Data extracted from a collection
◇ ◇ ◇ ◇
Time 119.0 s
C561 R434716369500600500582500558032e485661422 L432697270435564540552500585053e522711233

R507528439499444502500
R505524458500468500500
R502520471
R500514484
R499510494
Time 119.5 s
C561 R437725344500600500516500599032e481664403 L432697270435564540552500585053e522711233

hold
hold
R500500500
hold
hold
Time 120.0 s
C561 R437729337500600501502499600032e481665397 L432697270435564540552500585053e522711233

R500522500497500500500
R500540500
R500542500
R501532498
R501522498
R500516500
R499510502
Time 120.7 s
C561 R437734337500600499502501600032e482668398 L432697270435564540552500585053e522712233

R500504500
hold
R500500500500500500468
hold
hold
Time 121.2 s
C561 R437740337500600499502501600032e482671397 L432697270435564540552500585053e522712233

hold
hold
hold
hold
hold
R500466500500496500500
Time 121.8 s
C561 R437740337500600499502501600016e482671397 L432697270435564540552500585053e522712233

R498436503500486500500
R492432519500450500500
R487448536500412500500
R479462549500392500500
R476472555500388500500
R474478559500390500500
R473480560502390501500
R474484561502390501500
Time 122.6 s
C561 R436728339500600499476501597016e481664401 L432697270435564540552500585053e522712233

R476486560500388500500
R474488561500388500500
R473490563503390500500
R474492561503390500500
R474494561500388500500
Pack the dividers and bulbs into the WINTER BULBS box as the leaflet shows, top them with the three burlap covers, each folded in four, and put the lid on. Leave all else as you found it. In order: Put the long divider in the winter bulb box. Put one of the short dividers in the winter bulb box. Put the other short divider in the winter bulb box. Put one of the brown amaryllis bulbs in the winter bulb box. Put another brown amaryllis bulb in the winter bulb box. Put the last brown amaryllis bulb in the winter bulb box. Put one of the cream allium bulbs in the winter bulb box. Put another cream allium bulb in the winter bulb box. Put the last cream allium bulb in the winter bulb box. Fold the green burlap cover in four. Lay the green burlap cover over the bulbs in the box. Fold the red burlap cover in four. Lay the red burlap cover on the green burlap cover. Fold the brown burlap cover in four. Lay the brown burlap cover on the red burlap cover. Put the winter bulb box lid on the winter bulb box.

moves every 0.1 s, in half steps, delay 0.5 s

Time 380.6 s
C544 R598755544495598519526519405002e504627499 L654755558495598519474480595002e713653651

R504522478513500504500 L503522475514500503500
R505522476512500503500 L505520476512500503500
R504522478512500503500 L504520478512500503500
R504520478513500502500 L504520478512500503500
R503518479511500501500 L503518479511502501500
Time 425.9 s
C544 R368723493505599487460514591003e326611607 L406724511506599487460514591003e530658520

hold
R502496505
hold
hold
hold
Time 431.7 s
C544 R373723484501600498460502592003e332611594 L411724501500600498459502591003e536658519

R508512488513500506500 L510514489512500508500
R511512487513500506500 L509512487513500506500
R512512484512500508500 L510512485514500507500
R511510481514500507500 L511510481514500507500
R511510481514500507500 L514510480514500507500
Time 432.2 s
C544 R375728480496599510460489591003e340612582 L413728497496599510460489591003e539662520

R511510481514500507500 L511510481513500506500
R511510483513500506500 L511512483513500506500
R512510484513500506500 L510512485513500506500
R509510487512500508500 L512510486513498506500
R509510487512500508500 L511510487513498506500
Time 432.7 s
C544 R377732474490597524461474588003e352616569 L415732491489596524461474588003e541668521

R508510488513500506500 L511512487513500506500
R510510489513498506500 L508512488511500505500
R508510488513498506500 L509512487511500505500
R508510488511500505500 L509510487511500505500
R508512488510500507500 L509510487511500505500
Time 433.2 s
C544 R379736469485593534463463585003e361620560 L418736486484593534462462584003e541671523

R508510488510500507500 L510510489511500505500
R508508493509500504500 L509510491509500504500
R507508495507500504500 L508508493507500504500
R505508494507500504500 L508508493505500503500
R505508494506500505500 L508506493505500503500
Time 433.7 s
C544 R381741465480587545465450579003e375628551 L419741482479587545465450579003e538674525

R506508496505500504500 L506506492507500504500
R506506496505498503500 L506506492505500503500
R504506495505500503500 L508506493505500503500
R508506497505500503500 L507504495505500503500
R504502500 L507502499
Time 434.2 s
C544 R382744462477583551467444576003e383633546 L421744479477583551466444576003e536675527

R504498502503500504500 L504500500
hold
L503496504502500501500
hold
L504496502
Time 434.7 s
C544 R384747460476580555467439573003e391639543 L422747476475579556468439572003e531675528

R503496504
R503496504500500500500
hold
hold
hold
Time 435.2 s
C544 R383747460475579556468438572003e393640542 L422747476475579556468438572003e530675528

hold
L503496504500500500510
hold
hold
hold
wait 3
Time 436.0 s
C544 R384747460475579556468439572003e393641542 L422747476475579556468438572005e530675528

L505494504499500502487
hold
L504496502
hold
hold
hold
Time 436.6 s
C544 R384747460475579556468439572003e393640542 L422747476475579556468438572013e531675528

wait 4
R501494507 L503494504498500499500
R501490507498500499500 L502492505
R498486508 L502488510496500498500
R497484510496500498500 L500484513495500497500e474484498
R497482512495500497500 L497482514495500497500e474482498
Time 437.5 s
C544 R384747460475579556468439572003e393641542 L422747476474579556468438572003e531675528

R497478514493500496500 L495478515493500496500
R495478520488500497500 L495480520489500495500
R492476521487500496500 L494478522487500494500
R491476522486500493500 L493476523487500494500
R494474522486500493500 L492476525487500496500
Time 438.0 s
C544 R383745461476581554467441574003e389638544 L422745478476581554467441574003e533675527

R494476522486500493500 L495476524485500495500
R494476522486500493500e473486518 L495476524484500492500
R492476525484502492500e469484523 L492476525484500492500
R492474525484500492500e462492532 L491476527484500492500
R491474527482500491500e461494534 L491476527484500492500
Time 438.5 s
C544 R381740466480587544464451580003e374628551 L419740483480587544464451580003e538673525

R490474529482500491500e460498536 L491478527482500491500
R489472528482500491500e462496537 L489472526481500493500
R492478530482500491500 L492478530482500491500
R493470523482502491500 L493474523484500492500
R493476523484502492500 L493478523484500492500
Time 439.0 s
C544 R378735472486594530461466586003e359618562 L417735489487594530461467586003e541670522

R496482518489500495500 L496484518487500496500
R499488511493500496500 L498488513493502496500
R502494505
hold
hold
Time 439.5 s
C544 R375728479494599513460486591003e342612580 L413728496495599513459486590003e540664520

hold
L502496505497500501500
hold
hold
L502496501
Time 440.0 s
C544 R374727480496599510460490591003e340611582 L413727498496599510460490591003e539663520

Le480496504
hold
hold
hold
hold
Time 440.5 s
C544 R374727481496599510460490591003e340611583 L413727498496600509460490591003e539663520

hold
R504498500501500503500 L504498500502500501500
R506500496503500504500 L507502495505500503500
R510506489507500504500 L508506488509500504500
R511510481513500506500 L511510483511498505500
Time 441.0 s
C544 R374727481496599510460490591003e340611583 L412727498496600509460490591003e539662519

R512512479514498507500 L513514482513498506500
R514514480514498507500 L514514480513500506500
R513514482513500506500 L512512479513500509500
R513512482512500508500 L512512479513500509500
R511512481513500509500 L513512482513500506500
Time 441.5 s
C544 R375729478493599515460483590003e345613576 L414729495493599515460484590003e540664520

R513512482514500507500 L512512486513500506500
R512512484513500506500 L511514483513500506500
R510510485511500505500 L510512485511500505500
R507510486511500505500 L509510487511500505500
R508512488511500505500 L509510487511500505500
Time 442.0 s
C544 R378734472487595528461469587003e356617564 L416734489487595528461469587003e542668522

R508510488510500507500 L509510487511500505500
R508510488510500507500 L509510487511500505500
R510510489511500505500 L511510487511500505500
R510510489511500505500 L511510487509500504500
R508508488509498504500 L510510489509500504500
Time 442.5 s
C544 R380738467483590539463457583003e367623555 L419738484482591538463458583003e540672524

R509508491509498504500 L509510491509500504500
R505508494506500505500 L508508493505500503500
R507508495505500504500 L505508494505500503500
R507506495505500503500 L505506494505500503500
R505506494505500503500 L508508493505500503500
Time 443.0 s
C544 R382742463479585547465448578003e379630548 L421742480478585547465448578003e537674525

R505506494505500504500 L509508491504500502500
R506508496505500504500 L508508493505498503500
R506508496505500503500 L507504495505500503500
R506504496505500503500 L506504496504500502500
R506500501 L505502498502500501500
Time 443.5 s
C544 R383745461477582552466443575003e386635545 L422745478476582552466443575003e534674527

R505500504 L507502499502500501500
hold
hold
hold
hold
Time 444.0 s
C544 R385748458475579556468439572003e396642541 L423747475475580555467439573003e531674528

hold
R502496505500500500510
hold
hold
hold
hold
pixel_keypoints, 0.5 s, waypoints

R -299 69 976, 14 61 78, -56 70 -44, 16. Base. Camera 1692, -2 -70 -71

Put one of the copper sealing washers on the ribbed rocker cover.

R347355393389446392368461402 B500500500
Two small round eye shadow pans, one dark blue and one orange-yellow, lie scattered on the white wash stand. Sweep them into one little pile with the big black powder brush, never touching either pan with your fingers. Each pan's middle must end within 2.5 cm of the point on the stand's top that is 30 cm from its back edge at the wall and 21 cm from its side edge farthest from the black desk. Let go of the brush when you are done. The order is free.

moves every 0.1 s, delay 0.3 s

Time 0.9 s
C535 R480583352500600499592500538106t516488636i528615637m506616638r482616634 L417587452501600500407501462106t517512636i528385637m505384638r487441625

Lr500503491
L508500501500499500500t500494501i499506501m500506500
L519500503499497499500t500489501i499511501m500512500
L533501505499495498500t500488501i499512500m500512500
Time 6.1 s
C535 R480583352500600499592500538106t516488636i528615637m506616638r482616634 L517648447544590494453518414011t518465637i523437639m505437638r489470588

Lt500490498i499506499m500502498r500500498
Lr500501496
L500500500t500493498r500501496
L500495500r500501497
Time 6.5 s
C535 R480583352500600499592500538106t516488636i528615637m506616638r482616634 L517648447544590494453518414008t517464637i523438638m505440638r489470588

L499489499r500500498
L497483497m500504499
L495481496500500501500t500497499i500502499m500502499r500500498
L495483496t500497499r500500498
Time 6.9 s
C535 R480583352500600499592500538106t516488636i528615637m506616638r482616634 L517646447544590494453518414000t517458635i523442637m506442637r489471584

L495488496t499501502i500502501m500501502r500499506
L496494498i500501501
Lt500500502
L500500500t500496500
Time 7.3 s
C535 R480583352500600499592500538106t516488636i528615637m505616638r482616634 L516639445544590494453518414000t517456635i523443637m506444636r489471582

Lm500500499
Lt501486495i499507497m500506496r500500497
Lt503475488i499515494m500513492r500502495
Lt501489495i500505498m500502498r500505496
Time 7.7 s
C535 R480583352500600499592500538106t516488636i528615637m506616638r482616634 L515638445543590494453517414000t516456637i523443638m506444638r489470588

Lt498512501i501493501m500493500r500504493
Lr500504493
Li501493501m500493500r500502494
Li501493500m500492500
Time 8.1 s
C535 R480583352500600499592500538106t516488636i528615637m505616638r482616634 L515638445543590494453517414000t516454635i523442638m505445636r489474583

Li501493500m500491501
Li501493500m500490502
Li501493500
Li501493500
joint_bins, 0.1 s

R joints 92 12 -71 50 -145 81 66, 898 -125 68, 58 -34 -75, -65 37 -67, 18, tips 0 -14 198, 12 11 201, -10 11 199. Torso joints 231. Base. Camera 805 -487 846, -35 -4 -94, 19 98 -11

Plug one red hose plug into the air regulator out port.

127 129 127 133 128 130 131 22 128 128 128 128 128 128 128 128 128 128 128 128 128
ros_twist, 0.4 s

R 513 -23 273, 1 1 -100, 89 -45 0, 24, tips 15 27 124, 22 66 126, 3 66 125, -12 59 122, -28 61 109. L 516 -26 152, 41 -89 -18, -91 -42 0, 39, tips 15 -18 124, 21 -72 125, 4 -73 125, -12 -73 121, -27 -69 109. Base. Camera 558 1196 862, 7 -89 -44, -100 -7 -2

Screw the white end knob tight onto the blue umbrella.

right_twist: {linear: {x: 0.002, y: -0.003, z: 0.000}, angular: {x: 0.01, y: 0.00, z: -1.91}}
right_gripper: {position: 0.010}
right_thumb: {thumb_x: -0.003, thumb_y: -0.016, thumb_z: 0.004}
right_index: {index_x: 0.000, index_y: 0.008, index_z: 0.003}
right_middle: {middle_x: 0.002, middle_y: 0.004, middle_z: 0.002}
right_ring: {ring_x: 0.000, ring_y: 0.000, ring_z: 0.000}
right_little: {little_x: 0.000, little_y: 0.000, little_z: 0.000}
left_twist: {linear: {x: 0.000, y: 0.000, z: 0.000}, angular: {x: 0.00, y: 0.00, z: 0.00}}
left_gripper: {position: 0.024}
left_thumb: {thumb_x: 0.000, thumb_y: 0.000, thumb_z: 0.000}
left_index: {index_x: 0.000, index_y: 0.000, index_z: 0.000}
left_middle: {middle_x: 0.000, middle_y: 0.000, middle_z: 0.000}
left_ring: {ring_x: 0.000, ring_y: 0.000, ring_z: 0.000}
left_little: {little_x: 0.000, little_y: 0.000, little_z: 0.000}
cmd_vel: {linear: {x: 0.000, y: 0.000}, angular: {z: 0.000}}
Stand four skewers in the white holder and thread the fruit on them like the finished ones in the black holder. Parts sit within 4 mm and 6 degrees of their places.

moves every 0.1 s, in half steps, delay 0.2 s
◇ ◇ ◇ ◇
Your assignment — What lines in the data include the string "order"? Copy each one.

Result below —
Pack the dividers and bulbs into the WINTER BULBS box as the leaflet shows, top them with the three burlap covers, each folded in four, and put the lid on. Leave all else as you found it. In order: Put the long divider in the winter bulb box. Put one of the short dividers in the winter bulb box. Put the other short divider in the winter bulb box. Put one of the brown amaryllis bulbs in the winter bulb box. Put another brown amaryllis bulb in the winter bulb box. Put the last brown amaryllis bulb in the winter bulb box. Put one of the cream allium bulbs in the winter bulb box. Put another cream allium bulb in the winter bulb box. Put the last cream allium bulb in the winter bulb box. Fold the green burlap cover in four. Lay the green burlap cover over the bulbs in the box. Fold the red burlap cover in four. Lay the red burlap cover on the green burlap cover. Fold the brown burlap cover in four. Lay the brown burlap cover on the red burlap cover. Put the winter bulb box lid on the winter bulb box.
Two small round eye shadow pans, one dark blue and one orange-yellow, lie scattered on the white wash stand. Sweep them into one little pile with the big black powder brush, never touching either pan with your fingers. Each pan's middle must end within 2.5 cm of the point on the stand's top that is 30 cm from its back edge at the wall and 21 cm from its side edge farthest from the black desk. Let go of the brush when you are done. The order is free.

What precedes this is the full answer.